Come sempre, anche i giochi da tavolo ad ambientazione storica avevano il loro posto nel grosso corridoio che collega due dei padiglioni principali di Play: Festival del Gioco, sottolineando quanto questo particolare stile di gioco rimanga sempre affascinante per una fetta di pubblico.

Mancava qualcosa in questo Play: Festival del Gioco?
Dopo aver fatto un primo giro tra le offerte di questa edizione 2023 di Play: Festival del Gioco ammetto che una sensazione ha iniziato ad insinuarsi nella mia mente. Sembrava infatti che, all’interno del polo fieristico, tra gioie e sorrisi, mancasse qualcosa.
E dopo una nemmeno troppo accurata ricerca mi sono reso conto di quale fosse il grande assente di questa edizione: il trading card game.
Al contrario dell’edizione 2022 del festival nel quale si poteva trovare quasi un intero padiglione dedicato esclusivamente a Magic: The Gathering, Yu-gi-oh!, Pokémon e tutti gli altri esponenti del settore, quest’anno al Play i giochi di carte collezionabili sono stati ridotti ad alcuni piccoli e sporadici espositori sparsi qua e là.

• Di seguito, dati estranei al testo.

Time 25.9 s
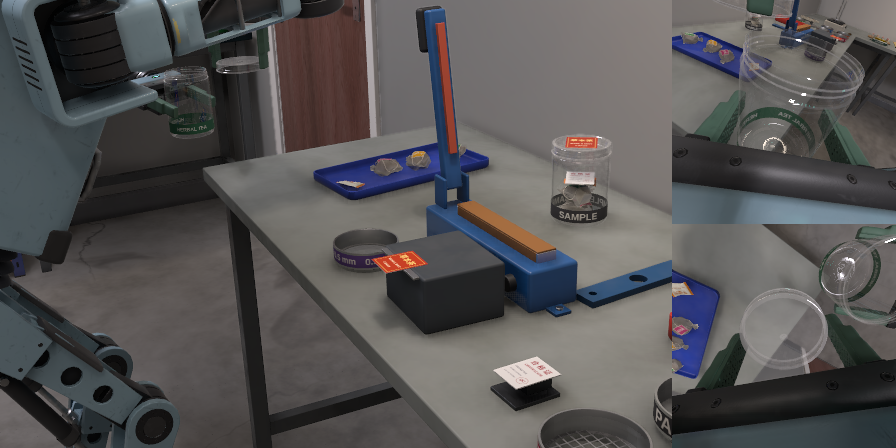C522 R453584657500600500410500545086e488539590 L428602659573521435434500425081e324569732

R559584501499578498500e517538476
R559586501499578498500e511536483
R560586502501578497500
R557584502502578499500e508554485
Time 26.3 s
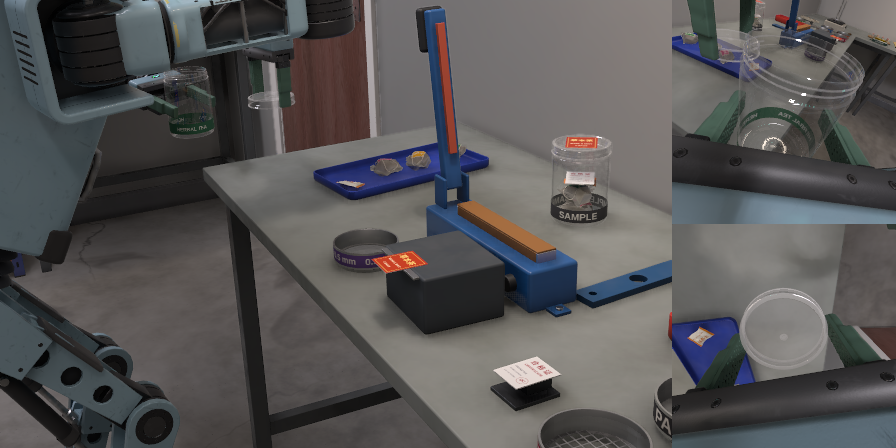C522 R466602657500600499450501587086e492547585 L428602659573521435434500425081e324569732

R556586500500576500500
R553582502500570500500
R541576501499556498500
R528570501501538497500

Non sono tuttavia mancate le novità anche in questo settore, con Panini che ha lanciato proprio al Play: Festival del Gioco 2023 le nuove carte collezionabili a tema Attacco dei Giganti, ma ammettiamo che da amanti del settore ci è mancato non poter fare qualche partita a carte durante la nostra permanenza.

Tra pioggia e sorrisi
Quest’ultima edizione del Play è stata sicuramente un’edizione abbastanza particolare. Sfortunata dal punto di vista meteorologico a causa del maltempo che ha colpito l’Emilia Romagna nei giorni della fiera e del poco solo che ha accompagnato i tre giorni di manifestazione purtroppo non tutte le attività pensate per questa edizione si sono potute svolgere al massimo delle loro capacità.
Una della novità introdotte in questa edizione era infatti Play the City, una serie di attività sparse per il centro storico di Modena per valorizzare i monumenti e i luoghi di cultura della città tramite giochi di ruolo dal vivo ed attività ludiche. Attività che hanno riscosso un discreto successo ma che forse, con un tempo migliore, avrebbero potuto lasciare un segno indelebile in questa manifestazione.
Non sono certo mancati i sorrisi, gli abbracci e il divertimento che da sempre contraddistinguono i tre giorni di puro gioco di Modena che anche quest’anno ha saputo regalare un ottimo festival agli amanti del settore. Speriamo quindi di ritrovarci il prossimo anno ancora tra quei tavoli da gioco, pronti a giocare ed a divertirci all’insegna della nostra passione più grande: il gioco!